7. Federal Fund Rates: Financial institutions have clearly begun to factor in the belief an interest rate cut will occur in September. The Fed which has been cautious consistently the past seven months may now have enough ammunition to consider becoming more dovish. A September interest rate cut has certainly been factored into Forex and Treasury yields, and there is a growing tide of sentiment which believes the weaker GDP numbers combined with the potential of less inflation could spark additional Federal Funds Rate cuts this calendar year. Outlook fueled by optimism regarding a more dovish Fed could be a factor in the markets the remainder of July.
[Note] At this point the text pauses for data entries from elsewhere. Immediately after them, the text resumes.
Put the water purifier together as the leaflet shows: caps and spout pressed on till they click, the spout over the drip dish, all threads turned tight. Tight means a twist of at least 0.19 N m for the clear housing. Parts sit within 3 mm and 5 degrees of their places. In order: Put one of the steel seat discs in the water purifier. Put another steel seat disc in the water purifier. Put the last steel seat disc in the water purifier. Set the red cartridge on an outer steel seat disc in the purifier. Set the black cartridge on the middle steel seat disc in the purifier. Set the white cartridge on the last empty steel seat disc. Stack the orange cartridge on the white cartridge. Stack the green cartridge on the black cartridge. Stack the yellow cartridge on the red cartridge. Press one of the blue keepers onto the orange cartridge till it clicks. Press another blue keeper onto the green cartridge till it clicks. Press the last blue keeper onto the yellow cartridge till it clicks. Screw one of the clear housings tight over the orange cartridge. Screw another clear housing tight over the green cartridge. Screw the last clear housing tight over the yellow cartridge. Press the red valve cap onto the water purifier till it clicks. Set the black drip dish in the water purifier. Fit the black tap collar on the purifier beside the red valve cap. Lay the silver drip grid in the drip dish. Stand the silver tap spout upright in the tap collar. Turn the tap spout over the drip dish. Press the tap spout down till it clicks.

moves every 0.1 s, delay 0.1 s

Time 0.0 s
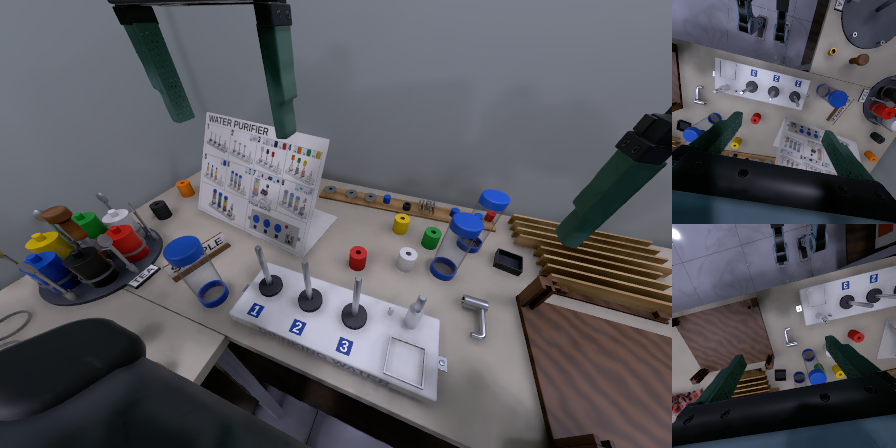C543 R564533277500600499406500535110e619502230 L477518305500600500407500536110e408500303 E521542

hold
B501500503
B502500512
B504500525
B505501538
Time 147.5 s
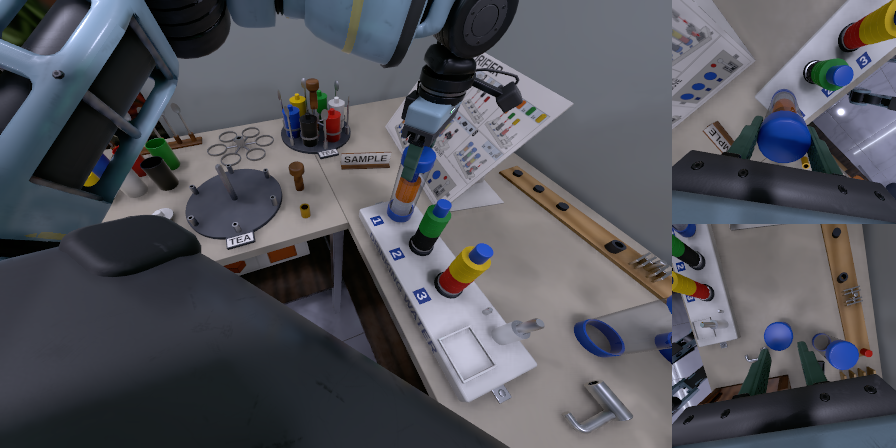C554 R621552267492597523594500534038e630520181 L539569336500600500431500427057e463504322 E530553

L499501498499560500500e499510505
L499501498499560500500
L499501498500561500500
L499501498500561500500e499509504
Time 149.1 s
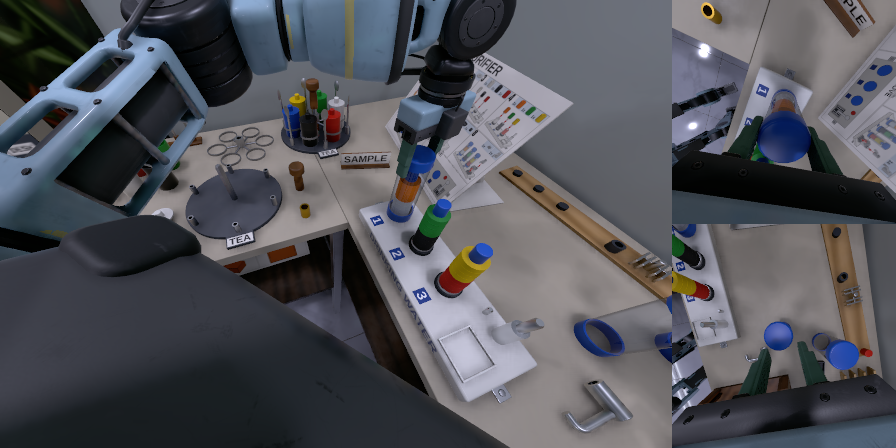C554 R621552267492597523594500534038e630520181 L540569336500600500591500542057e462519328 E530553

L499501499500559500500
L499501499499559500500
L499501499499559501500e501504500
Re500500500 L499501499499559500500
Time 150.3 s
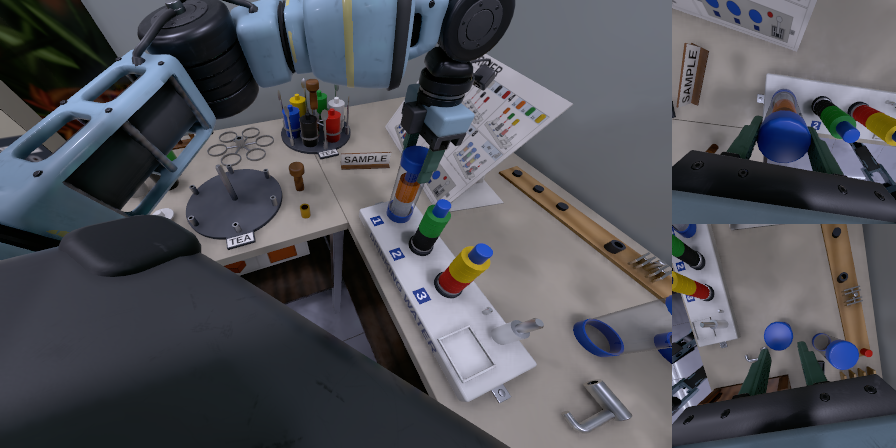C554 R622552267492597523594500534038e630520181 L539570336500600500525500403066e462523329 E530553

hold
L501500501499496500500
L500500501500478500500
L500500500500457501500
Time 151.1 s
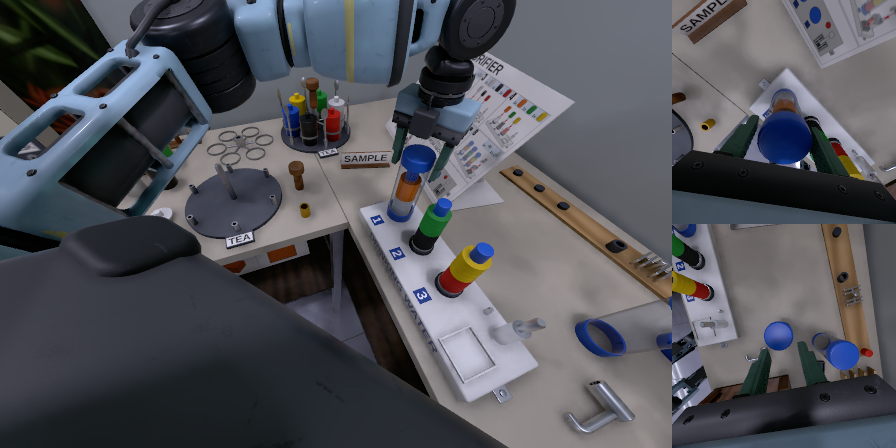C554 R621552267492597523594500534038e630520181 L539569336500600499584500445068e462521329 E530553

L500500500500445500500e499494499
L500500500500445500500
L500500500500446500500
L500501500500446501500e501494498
6. Gold and Silver: Commodity prices are soaring as speculators pursue bullish trends. Gold finished this week above 2,410.00 USD. Silver is traversing above 30.00 USD per ounce for the first time since 2011 and 2012. These two metals are not always correlated, and day traders should remember Silver remains a rather easily mined commodity which sometimes influences downwards pressure because supply can be increased. Having said that, Gold and Silver have had solid bullish trends since February of this year.
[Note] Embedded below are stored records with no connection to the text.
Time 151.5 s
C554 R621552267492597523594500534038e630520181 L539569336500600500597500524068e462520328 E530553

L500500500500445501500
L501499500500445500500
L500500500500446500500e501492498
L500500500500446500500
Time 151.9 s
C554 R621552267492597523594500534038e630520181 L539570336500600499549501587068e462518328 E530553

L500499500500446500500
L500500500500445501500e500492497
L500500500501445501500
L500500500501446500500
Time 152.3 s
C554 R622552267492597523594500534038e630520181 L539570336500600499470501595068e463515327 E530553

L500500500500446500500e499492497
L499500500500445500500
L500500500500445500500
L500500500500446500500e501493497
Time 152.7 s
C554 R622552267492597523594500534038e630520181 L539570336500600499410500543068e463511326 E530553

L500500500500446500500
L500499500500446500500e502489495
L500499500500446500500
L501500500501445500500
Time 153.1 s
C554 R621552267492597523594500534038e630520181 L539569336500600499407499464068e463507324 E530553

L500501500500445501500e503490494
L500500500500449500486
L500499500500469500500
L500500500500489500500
5. Thaw: Bitcoin is near 60,000 as of this writing. The crypto winter has seemingly ended and many folks are standing in the sunlight and proclaiming long-term projections of Bitcoin as it maintains a higher price range. It should be remembered the most significant percentage of trading volumes within cryptos reside heavily within the top tier, and the ‘assets’ ranked lower remain in wagering cesspools. Cryptocurrency remains speculatively dangerous, and largely a place to move illicit cash with the perception the money can be kept ‘dark’.
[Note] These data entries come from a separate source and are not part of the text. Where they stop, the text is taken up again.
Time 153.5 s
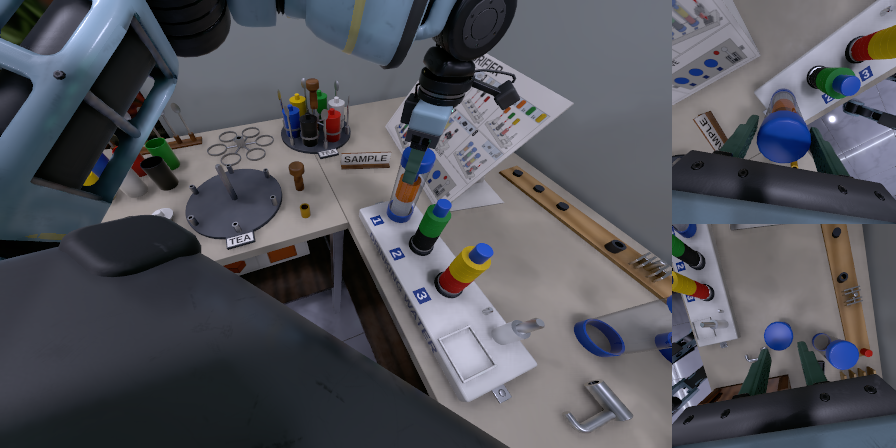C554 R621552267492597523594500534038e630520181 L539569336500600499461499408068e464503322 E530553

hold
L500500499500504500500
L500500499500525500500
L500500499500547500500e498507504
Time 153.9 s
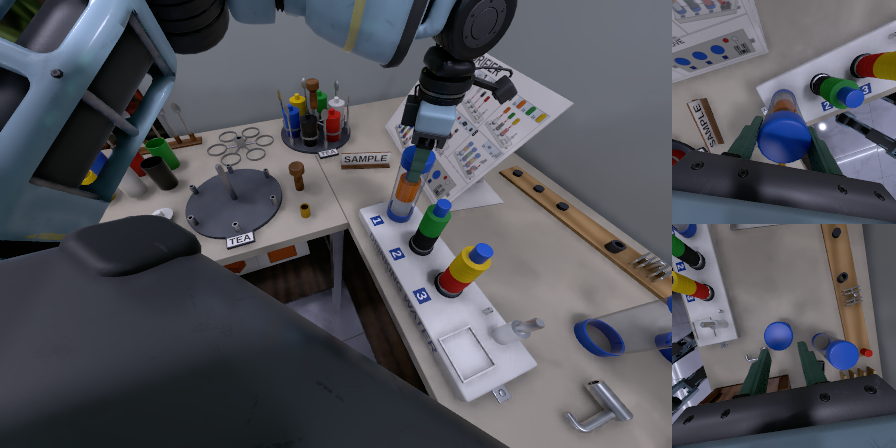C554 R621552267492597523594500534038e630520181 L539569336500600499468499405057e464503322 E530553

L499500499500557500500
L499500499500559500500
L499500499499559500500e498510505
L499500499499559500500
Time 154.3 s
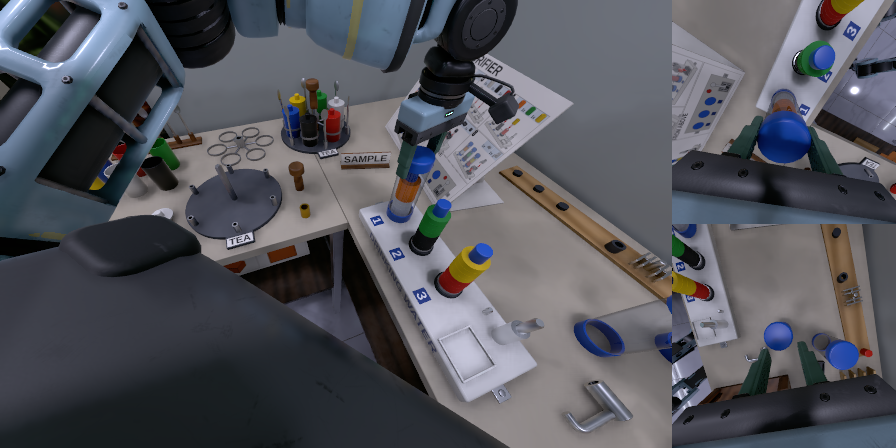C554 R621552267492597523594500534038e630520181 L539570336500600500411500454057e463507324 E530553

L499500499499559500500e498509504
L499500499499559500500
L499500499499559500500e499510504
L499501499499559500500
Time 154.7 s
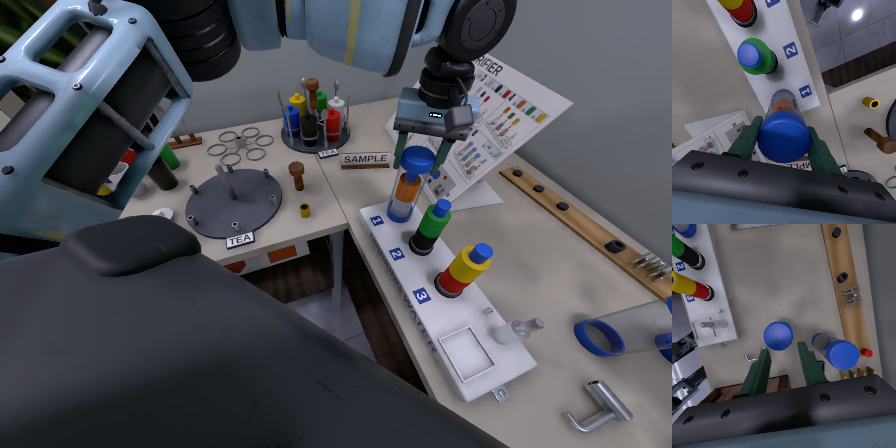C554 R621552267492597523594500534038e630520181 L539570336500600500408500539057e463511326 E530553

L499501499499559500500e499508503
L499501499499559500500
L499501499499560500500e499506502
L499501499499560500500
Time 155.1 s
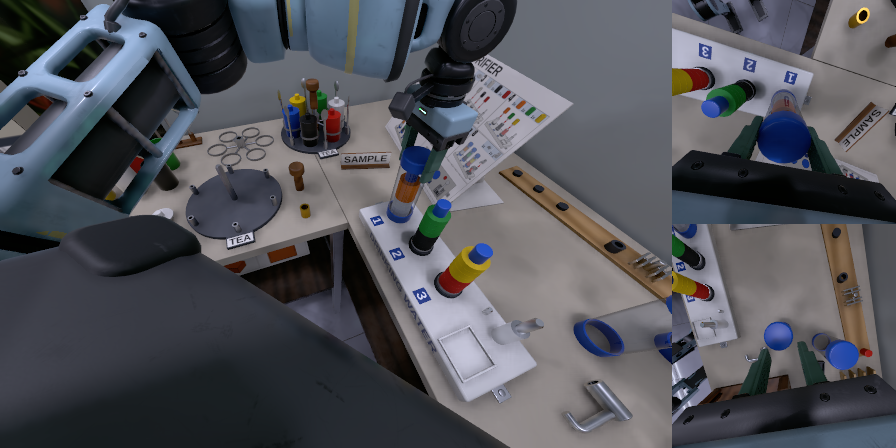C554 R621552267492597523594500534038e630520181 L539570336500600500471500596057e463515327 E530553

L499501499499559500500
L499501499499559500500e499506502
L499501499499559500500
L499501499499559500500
4. USD/JPY: The Bank of Japan won last week’s game of fire. The U.S Consumer Price Index numbers dealt a blow to the blind fury of speculative buying in the USD/JPY, and there is also a belief among many that the BoJ added onto the selling momentum of the currency pair too with a well timed intervention. The currency pair which was near the 161.640 juncture suddenly dived to nearly 157.420. The USD/JPY has gone into this weekend near the 157.900 ratio. The USD/JPY saga is not finished yet, and froth via bullish endeavors remains dangerous. Day traders here have been warned.

3. China: Friday’s Trade Balance numbers were good, compared to the rather weak CPI results seen on the 10th of July which were negative. China’s Communist Central Committee begins a Plenary Session tomorrow until the 18th. Will they speak in platitudes? The USD/CNY has certainly seen a ‘soft’ devaluation since February of this year, but the currency pair did go into the weekend near the 7.2500 mark which is off the high of 7.2765 seen this past Thursday. China still must improve consumer sentiment domestically and this remains a difficult struggle as ramifications from the implosion in China housing values mires the landscape. GDP numbers will come from the nation on Monday.

2. Behavioral Sentiment: Equities and indices, Forex, and commodities are all experiencing risk appetite permutations. While it might be tempting for retail traders to bet on lower reversals of trends, sometimes its much easier to simply ride optimistic waves. Certainly there will be days when financial assets struggle, but the apex heights of the Dow Jones 30, S&P 500, Nasdaq 100 should be treated with respect. Treasury yields are at mid-term depths and appear ready to traverse lower.

1. Trump: The attempted assassination of Donald Trump on Saturday in Pennsylvania will galvanize his supporters and likely push many people towards voting for him November. The amount of vitriol Trump has endured from his political opponents including the highest echelons of the Democrats and many in the media needs to be contemplated and quieted. Opposition to political ideology is fine, but the use of hyperbolic musings has led the U.S to a dangerous place. It would be wise for pragmatic adults to rejoin political discourse. Traders should watch the financial markets early this week to see if the U.S political front causes a reaction.